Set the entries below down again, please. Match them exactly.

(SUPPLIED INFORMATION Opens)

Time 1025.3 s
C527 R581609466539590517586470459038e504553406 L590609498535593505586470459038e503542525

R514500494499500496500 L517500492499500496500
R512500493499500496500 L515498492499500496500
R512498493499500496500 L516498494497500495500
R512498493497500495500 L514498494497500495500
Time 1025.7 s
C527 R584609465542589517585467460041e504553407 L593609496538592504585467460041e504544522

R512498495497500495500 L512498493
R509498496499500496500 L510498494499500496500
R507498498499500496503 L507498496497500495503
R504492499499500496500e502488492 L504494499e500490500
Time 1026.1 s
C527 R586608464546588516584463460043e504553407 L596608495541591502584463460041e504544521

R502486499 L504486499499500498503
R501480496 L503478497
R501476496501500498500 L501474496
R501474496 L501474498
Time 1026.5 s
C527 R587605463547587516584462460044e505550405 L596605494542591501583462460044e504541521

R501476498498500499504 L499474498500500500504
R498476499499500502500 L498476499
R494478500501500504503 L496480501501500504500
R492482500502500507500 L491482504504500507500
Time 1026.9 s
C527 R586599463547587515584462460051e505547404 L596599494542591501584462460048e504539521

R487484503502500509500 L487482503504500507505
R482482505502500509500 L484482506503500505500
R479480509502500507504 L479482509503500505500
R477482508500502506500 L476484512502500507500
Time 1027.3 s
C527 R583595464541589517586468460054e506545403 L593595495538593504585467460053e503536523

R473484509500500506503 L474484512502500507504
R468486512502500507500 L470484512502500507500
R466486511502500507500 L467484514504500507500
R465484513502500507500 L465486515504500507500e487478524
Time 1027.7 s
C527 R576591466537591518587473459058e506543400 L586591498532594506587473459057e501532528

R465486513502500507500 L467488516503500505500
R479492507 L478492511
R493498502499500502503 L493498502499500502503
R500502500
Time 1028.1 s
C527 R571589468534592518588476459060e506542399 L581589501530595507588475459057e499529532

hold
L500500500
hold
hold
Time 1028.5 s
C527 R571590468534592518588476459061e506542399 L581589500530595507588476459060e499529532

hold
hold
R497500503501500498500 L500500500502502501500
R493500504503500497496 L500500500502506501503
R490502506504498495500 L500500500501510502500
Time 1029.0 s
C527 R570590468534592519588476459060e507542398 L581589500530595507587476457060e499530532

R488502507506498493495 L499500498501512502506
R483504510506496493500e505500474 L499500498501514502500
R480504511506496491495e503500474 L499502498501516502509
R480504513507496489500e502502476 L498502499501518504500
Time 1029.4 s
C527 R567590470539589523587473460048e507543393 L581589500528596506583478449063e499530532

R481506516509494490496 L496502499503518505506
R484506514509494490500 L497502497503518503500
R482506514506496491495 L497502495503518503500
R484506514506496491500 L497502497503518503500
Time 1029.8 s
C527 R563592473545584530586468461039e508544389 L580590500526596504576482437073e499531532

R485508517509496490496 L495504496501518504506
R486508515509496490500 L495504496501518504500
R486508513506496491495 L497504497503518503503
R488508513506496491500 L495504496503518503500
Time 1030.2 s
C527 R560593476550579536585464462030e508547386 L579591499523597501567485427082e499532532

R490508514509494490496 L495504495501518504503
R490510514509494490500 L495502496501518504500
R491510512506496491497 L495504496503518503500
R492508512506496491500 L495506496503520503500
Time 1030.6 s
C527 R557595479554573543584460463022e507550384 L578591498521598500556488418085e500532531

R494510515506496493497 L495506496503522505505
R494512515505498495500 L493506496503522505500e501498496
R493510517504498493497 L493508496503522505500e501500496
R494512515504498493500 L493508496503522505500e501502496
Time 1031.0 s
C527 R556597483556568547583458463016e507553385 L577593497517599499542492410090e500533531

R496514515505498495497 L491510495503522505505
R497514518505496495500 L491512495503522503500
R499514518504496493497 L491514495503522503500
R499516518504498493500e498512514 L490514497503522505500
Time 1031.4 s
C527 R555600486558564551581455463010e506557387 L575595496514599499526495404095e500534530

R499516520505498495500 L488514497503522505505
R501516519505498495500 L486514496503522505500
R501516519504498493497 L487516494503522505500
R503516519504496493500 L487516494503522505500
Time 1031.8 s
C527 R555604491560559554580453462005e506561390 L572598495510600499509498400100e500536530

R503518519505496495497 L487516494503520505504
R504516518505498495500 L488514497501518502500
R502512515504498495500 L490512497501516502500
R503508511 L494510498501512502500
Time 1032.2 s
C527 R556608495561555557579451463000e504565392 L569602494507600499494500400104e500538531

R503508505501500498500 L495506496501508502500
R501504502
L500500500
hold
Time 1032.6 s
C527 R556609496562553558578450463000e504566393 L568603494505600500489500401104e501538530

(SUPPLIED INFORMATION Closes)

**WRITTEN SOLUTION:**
Time 1025.3 s
C527 R581609466539590517586470459038e504553406 L590609498535593505586470459038e503542525

R514500494499500496500 L517500492499500496500
R512500493499500496500 L515498492499500496500
R512498493499500496500 L516498494497500495500
R512498493497500495500 L514498494497500495500
Time 1025.7 s
C527 R584609465542589517585467460041e504553407 L593609496538592504585467460041e504544522

R512498495497500495500 L512498493
R509498496499500496500 L510498494499500496500
R507498498499500496503 L507498496497500495503
R504492499499500496500e502488492 L504494499e500490500
Time 1026.1 s
C527 R586608464546588516584463460043e504553407 L596608495541591502584463460041e504544521

R502486499 L504486499499500498503
R501480496 L503478497
R501476496501500498500 L501474496
R501474496 L501474498
Time 1026.5 s
C527 R587605463547587516584462460044e505550405 L596605494542591501583462460044e504541521

R501476498498500499504 L499474498500500500504
R498476499499500502500 L498476499
R494478500501500504503 L496480501501500504500
R492482500502500507500 L491482504504500507500
Time 1026.9 s
C527 R586599463547587515584462460051e505547404 L596599494542591501584462460048e504539521

R487484503502500509500 L487482503504500507505
R482482505502500509500 L484482506503500505500
R479480509502500507504 L479482509503500505500
R477482508500502506500 L476484512502500507500
Time 1027.3 s
C527 R583595464541589517586468460054e506545403 L593595495538593504585467460053e503536523

R473484509500500506503 L474484512502500507504
R468486512502500507500 L470484512502500507500
R466486511502500507500 L467484514504500507500
R465484513502500507500 L465486515504500507500e487478524
Time 1027.7 s
C527 R576591466537591518587473459058e506543400 L586591498532594506587473459057e501532528

R465486513502500507500 L467488516503500505500
R479492507 L478492511
R493498502499500502503 L493498502499500502503
R500502500
Time 1028.1 s
C527 R571589468534592518588476459060e506542399 L581589501530595507588475459057e499529532

hold
L500500500
hold
hold
Time 1028.5 s
C527 R571590468534592518588476459061e506542399 L581589500530595507588476459060e499529532

hold
hold
R497500503501500498500 L500500500502502501500
R493500504503500497496 L500500500502506501503
R490502506504498495500 L500500500501510502500
Time 1029.0 s
C527 R570590468534592519588476459060e507542398 L581589500530595507587476457060e499530532

R488502507506498493495 L499500498501512502506
R483504510506496493500e505500474 L499500498501514502500
R480504511506496491495e503500474 L499502498501516502509
R480504513507496489500e502502476 L498502499501518504500
Time 1029.4 s
C527 R567590470539589523587473460048e507543393 L581589500528596506583478449063e499530532

R481506516509494490496 L496502499503518505506
R484506514509494490500 L497502497503518503500
R482506514506496491495 L497502495503518503500
R484506514506496491500 L497502497503518503500
Time 1029.8 s
C527 R563592473545584530586468461039e508544389 L580590500526596504576482437073e499531532

R485508517509496490496 L495504496501518504506
R486508515509496490500 L495504496501518504500
R486508513506496491495 L497504497503518503503
R488508513506496491500 L495504496503518503500
Time 1030.2 s
C527 R560593476550579536585464462030e508547386 L579591499523597501567485427082e499532532

R490508514509494490496 L495504495501518504503
R490510514509494490500 L495502496501518504500
R491510512506496491497 L495504496503518503500
R492508512506496491500 L495506496503520503500
Time 1030.6 s
C527 R557595479554573543584460463022e507550384 L578591498521598500556488418085e500532531

R494510515506496493497 L495506496503522505505
R494512515505498495500 L493506496503522505500e501498496
R493510517504498493497 L493508496503522505500e501500496
R494512515504498493500 L493508496503522505500e501502496
Time 1031.0 s
C527 R556597483556568547583458463016e507553385 L577593497517599499542492410090e500533531

R496514515505498495497 L491510495503522505505
R497514518505496495500 L491512495503522503500
R499514518504496493497 L491514495503522503500
R499516518504498493500e498512514 L490514497503522505500
Time 1031.4 s
C527 R555600486558564551581455463010e506557387 L575595496514599499526495404095e500534530

R499516520505498495500 L488514497503522505505
R501516519505498495500 L486514496503522505500
R501516519504498493497 L487516494503522505500
R503516519504496493500 L487516494503522505500
Time 1031.8 s
C527 R555604491560559554580453462005e506561390 L572598495510600499509498400100e500536530

R503518519505496495497 L487516494503520505504
R504516518505498495500 L488514497501518502500
R502512515504498495500 L490512497501516502500
R503508511 L494510498501512502500
Time 1032.2 s
C527 R556608495561555557579451463000e504565392 L569602494507600499494500400104e500538531

R503508505501500498500 L495506496501508502500
R501504502
L500500500
hold
Time 1032.6 s
C527 R556609496562553558578450463000e504566393 L568603494505600500489500401104e501538530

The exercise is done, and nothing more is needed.